Captain Cook Highway Smithfield Bypass

Construction has commenced on the $52 million Smithfield Bypass in Queensland, which aims to ease congestion on the Captain Cook Highway (CCH).

The high-profile project, funded by the Queensland Government, will divert through traffic away from the CCH and make the Smithfield roundabout safer.

Highway Albem Joint Venture will deliver the design and construction of the project.

Member for Barron River, Craig Crawford, said the project is supporting about 115 jobs for the duration of this project, and is contributing to the addition of 1000 extra jobs in the Cairns region over 2018-19.

“As part of the tender process, it was important potential contractors could demonstrate their commitment to engaging local employees and businesses,” Mr Crawford said.

“I am pleased to see these important works awarded to a business that will support our families here in the Cairns region.”

Mr Crawford said the upgrades would help reduce congestion and make life much easier on the roads.

“As the people of Cairns know all too well, the Smithfield roundabout can be heavily congested at times,” he said.

The roundabout has a crash rate three to six times higher than the Queensland average, and has previously been dubbed by insurers as the worst crash location in Cairns.

It is hoped that diverting traffic onto the new bypass will reduce the number of vehicles on the highway, improving travel times, reducing delays and lowering crash risks.

A dedicated off-road cycle path near the bypass will also improve access for bike riders in Smithfield and the surrounding areas.

Mr Crawford said the design phase for this project recommended bringing forward a future stage of the Smithfield Bypass.

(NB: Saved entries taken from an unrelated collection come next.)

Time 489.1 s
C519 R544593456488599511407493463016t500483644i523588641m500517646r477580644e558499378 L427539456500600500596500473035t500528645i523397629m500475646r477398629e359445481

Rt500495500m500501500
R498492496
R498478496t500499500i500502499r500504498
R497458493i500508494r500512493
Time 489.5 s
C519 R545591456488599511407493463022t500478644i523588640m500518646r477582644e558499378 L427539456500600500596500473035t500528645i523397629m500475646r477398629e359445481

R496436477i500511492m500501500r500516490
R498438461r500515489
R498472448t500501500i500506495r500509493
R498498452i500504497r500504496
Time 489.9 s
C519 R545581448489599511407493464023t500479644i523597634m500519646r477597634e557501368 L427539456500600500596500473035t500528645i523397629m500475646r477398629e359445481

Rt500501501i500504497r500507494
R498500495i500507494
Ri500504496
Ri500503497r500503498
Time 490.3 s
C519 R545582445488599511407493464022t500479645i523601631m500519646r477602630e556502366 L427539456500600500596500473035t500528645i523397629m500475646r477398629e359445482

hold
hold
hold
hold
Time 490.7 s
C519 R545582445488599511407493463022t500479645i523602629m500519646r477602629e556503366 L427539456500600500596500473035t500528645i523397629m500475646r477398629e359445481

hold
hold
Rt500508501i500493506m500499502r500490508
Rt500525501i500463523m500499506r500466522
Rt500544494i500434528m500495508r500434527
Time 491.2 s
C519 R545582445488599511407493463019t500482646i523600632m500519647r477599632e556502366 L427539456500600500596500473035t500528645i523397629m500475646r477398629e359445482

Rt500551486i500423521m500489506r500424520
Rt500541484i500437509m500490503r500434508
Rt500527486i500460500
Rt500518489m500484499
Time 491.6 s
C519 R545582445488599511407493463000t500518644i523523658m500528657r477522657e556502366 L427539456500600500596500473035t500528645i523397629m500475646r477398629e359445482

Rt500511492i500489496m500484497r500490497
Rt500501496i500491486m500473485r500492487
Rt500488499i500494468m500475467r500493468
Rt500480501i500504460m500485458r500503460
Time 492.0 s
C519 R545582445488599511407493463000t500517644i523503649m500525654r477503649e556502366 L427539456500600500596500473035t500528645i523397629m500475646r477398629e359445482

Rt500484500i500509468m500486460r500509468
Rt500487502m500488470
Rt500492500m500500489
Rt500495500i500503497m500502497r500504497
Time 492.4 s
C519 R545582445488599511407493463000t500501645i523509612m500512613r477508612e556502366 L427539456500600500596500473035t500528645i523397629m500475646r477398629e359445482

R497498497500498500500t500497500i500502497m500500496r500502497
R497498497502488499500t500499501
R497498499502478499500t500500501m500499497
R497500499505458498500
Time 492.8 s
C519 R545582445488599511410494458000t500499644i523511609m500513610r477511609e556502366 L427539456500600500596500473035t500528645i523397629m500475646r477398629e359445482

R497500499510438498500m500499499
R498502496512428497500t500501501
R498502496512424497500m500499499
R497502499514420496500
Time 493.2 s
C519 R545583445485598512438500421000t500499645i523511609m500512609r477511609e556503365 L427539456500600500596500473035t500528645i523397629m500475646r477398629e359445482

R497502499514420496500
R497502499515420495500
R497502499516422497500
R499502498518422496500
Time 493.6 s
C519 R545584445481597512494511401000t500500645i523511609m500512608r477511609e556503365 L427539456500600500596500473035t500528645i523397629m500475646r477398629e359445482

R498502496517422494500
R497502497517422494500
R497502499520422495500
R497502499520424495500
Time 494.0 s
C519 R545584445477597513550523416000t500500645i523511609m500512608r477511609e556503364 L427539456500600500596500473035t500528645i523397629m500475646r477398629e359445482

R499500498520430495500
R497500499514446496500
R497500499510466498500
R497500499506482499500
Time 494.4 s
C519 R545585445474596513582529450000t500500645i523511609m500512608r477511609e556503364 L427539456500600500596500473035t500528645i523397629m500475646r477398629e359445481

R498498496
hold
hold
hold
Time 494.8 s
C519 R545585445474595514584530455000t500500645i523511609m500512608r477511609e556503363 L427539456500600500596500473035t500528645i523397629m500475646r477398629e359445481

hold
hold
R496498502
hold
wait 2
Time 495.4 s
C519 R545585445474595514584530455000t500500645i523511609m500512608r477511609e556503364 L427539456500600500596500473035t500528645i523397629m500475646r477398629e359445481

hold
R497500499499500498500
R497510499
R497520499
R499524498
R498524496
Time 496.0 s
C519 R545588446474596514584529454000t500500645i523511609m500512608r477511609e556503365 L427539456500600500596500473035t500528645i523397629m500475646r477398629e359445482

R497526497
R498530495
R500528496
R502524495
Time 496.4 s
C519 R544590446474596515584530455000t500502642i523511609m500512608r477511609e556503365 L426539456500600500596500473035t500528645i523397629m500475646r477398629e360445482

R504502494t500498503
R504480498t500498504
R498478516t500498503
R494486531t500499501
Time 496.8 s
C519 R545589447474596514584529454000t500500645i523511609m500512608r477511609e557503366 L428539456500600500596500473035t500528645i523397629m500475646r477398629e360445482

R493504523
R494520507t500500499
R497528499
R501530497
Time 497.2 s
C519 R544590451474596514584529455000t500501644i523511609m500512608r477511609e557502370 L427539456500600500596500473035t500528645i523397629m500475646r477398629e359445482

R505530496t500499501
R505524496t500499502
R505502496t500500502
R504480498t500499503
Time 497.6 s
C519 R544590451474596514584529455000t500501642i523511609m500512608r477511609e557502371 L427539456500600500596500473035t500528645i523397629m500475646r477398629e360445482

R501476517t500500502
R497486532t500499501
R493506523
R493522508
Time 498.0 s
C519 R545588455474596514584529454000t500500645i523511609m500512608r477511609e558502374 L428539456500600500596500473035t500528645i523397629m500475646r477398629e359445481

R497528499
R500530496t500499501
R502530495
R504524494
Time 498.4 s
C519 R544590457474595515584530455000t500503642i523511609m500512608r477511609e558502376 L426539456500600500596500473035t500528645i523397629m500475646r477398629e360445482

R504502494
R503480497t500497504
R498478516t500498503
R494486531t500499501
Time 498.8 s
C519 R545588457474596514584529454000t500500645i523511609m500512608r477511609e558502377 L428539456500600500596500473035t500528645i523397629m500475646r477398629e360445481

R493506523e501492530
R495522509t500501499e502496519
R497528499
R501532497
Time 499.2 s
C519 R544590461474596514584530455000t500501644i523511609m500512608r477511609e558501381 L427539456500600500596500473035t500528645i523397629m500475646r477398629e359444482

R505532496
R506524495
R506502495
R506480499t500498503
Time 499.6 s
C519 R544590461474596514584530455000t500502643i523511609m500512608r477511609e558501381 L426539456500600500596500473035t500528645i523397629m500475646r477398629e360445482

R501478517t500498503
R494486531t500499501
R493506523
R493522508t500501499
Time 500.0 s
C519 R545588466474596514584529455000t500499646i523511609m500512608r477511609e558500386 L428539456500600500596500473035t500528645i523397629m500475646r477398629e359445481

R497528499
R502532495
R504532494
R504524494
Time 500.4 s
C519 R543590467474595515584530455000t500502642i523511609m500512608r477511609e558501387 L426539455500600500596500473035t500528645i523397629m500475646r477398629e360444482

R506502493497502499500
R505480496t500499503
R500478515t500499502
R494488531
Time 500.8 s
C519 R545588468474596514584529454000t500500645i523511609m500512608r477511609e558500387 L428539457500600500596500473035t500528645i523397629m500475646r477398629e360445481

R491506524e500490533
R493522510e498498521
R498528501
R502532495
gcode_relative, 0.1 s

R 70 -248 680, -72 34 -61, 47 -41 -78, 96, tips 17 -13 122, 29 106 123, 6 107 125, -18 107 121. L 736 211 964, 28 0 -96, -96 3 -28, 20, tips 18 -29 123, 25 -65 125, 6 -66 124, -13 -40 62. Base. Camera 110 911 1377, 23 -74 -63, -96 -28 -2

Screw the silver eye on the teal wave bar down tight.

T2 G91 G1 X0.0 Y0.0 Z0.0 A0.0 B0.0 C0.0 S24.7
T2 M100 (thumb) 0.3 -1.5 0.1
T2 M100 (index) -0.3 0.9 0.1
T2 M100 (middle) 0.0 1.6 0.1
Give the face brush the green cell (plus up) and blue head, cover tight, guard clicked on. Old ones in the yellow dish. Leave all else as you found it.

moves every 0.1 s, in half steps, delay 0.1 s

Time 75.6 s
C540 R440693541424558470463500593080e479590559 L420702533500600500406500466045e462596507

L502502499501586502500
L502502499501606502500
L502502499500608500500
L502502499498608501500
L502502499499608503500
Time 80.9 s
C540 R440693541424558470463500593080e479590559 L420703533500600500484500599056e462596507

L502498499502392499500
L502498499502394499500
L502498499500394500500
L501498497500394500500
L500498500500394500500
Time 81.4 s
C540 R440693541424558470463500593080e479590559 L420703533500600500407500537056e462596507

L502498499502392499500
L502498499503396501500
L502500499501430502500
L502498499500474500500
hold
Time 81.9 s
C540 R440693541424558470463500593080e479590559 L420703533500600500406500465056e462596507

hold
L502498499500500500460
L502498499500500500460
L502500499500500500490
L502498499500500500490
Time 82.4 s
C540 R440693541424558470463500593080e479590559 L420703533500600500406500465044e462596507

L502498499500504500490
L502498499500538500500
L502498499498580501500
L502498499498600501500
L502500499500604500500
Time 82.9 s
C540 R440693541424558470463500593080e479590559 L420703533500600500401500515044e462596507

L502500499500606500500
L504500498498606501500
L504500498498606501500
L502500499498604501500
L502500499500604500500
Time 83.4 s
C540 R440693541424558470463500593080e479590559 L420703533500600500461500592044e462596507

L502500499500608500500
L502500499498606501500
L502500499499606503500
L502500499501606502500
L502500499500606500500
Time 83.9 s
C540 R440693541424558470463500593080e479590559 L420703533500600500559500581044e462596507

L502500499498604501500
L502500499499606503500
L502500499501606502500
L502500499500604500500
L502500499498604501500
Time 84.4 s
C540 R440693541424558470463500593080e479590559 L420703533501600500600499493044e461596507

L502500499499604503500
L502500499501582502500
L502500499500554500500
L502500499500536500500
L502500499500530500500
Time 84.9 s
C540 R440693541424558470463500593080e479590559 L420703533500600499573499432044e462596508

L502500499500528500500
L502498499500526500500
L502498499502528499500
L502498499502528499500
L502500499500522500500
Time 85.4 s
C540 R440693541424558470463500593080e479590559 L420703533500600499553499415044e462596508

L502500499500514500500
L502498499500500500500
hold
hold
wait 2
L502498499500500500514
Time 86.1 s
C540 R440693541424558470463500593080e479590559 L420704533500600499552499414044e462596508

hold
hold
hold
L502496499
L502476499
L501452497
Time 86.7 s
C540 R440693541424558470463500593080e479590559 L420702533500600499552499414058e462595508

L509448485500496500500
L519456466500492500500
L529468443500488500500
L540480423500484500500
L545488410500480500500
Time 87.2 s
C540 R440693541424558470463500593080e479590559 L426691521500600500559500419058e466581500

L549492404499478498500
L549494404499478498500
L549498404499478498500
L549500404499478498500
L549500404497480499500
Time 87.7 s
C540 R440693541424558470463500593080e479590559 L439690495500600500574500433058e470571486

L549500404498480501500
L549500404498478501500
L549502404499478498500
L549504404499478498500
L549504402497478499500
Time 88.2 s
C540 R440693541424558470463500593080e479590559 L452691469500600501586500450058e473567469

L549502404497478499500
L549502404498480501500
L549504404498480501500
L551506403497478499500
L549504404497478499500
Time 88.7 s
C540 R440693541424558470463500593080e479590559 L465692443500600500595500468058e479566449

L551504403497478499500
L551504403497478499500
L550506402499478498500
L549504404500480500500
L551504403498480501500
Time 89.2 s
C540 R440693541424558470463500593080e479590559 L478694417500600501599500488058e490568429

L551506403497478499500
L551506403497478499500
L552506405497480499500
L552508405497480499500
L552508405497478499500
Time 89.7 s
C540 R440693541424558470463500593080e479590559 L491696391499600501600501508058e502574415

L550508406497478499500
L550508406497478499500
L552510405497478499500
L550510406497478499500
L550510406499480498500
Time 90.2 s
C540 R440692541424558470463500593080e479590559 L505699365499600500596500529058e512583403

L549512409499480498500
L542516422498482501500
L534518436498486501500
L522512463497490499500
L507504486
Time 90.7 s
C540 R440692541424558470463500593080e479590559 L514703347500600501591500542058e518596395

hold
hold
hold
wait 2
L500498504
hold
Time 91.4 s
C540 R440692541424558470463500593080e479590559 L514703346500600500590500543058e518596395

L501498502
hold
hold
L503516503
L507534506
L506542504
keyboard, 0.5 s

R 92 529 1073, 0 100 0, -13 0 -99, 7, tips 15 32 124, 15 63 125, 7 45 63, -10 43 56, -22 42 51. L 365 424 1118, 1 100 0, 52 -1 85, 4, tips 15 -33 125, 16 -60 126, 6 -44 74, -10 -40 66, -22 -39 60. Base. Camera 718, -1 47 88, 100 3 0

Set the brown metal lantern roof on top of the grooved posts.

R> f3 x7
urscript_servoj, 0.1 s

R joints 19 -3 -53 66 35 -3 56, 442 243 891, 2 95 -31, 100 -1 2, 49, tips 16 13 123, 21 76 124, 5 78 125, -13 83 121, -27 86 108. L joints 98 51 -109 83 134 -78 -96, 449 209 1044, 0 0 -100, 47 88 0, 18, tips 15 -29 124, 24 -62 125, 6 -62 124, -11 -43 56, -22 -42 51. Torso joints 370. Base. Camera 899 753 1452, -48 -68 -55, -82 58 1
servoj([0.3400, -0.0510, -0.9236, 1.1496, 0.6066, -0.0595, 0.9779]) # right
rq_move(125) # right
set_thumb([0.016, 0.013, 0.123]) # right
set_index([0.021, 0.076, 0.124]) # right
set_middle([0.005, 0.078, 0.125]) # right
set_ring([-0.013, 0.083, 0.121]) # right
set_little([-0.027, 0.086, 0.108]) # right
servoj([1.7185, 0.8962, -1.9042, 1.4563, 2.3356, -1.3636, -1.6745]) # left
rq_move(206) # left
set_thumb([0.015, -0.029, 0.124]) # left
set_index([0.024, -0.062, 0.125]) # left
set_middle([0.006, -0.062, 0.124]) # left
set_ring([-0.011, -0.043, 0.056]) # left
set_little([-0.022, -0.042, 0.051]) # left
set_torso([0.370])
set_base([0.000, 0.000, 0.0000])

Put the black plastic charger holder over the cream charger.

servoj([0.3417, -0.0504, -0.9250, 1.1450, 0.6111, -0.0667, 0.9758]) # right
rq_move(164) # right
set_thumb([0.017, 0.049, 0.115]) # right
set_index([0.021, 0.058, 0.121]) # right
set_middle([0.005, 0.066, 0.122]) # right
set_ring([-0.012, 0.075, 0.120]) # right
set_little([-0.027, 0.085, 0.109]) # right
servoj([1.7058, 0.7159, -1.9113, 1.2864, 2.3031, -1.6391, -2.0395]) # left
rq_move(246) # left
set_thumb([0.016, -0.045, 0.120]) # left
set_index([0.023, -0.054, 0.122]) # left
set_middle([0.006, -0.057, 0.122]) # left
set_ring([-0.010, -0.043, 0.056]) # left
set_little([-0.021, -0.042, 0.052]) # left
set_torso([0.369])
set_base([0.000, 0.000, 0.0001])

“By doing this work now as part of the current construction plan, we will improve the wider road network’s functionality, improving road safety and saving costs on future works.”

Mr Crawford said community feedback had helped form changes to the project design.

“We will continue to engage with the community and more consultation is planned in coming months,” Crawford said.

“With construction underway, we are also asking residents and commuters to slow down, keep an eye out for changed conditions and follow all directions of traffic controllers.

“I thank motorists in advance for their patience and urge everyone to drive safely during construction.”

Queensland Transport and Main Roads Minister, Mark Bailey, said the 115 jobs supported during this project was part of a much bigger and highly-successful job-creation program.

“The Palaszczuk Government has a $46 billion infrastructure program that is supporting 38,000 jobs in this year alone,” Mr Bailey said.

“In the lead up to the last election, building the Smithfield Bypass was one of the Palaszczuk Government’s major infrastructure commitments for Far North Queensland so it is pleasing to see heavy machinery on site getting the job done.”

Works are expected to finish in late 2020, weather permitting.